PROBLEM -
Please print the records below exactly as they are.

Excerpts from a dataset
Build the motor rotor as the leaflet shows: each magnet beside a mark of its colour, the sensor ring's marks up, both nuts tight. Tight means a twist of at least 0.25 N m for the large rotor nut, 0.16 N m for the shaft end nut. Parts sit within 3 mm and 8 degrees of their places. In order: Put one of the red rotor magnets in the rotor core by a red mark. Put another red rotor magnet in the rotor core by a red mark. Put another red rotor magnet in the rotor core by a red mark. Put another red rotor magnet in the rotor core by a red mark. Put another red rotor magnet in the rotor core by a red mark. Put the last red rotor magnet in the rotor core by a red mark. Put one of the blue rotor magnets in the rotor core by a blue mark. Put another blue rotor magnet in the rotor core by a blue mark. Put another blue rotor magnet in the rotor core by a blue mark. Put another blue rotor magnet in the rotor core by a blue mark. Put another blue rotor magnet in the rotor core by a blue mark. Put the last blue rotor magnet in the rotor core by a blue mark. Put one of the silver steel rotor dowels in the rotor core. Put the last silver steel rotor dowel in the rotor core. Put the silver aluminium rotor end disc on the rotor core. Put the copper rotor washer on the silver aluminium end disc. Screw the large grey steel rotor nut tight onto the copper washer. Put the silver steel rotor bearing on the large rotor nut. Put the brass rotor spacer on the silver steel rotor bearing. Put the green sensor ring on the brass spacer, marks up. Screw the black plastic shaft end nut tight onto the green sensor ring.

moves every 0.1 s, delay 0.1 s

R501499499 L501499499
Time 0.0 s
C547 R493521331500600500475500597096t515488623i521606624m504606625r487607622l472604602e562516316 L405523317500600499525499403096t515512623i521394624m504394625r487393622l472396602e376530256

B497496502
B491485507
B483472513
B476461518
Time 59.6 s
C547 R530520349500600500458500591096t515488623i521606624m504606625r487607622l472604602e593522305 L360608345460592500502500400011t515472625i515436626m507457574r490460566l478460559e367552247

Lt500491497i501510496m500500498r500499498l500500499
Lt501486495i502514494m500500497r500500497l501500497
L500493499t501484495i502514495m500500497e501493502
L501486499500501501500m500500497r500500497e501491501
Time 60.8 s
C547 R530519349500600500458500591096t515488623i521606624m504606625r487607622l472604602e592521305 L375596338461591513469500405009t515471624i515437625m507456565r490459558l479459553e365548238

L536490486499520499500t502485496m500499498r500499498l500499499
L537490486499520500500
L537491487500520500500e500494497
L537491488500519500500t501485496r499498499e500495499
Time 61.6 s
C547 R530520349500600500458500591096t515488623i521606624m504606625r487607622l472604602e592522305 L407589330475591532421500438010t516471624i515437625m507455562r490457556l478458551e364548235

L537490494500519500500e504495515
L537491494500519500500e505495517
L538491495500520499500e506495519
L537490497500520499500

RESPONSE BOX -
Build the motor rotor as the leaflet shows: each magnet beside a mark of its colour, the sensor ring's marks up, both nuts tight. Tight means a twist of at least 0.25 N m for the large rotor nut, 0.16 N m for the shaft end nut. Parts sit within 3 mm and 8 degrees of their places. In order: Put one of the red rotor magnets in the rotor core by a red mark. Put another red rotor magnet in the rotor core by a red mark. Put another red rotor magnet in the rotor core by a red mark. Put another red rotor magnet in the rotor core by a red mark. Put another red rotor magnet in the rotor core by a red mark. Put the last red rotor magnet in the rotor core by a red mark. Put one of the blue rotor magnets in the rotor core by a blue mark. Put another blue rotor magnet in the rotor core by a blue mark. Put another blue rotor magnet in the rotor core by a blue mark. Put another blue rotor magnet in the rotor core by a blue mark. Put another blue rotor magnet in the rotor core by a blue mark. Put the last blue rotor magnet in the rotor core by a blue mark. Put one of the silver steel rotor dowels in the rotor core. Put the last silver steel rotor dowel in the rotor core. Put the silver aluminium rotor end disc on the rotor core. Put the copper rotor washer on the silver aluminium end disc. Screw the large grey steel rotor nut tight onto the copper washer. Put the silver steel rotor bearing on the large rotor nut. Put the brass rotor spacer on the silver steel rotor bearing. Put the green sensor ring on the brass spacer, marks up. Screw the black plastic shaft end nut tight onto the green sensor ring.

moves every 0.1 s, delay 0.1 s

R501499499 L501499499
Time 0.0 s
C547 R493521331500600500475500597096t515488623i521606624m504606625r487607622l472604602e562516316 L405523317500600499525499403096t515512623i521394624m504394625r487393622l472396602e376530256

B497496502
B491485507
B483472513
B476461518
Time 59.6 s
C547 R530520349500600500458500591096t515488623i521606624m504606625r487607622l472604602e593522305 L360608345460592500502500400011t515472625i515436626m507457574r490460566l478460559e367552247

Lt500491497i501510496m500500498r500499498l500500499
Lt501486495i502514494m500500497r500500497l501500497
L500493499t501484495i502514495m500500497e501493502
L501486499500501501500m500500497r500500497e501491501
Time 60.8 s
C547 R530519349500600500458500591096t515488623i521606624m504606625r487607622l472604602e592521305 L375596338461591513469500405009t515471624i515437625m507456565r490459558l479459553e365548238

L536490486499520499500t502485496m500499498r500499498l500499499
L537490486499520500500
L537491487500520500500e500494497
L537491488500519500500t501485496r499498499e500495499
Time 61.6 s
C547 R530520349500600500458500591096t515488623i521606624m504606625r487607622l472604602e592522305 L407589330475591532421500438010t516471624i515437625m507455562r490457556l478458551e364548235

L537490494500519500500e504495515
L537491494500519500500e505495517
L538491495500520499500e506495519
L537490497500520499500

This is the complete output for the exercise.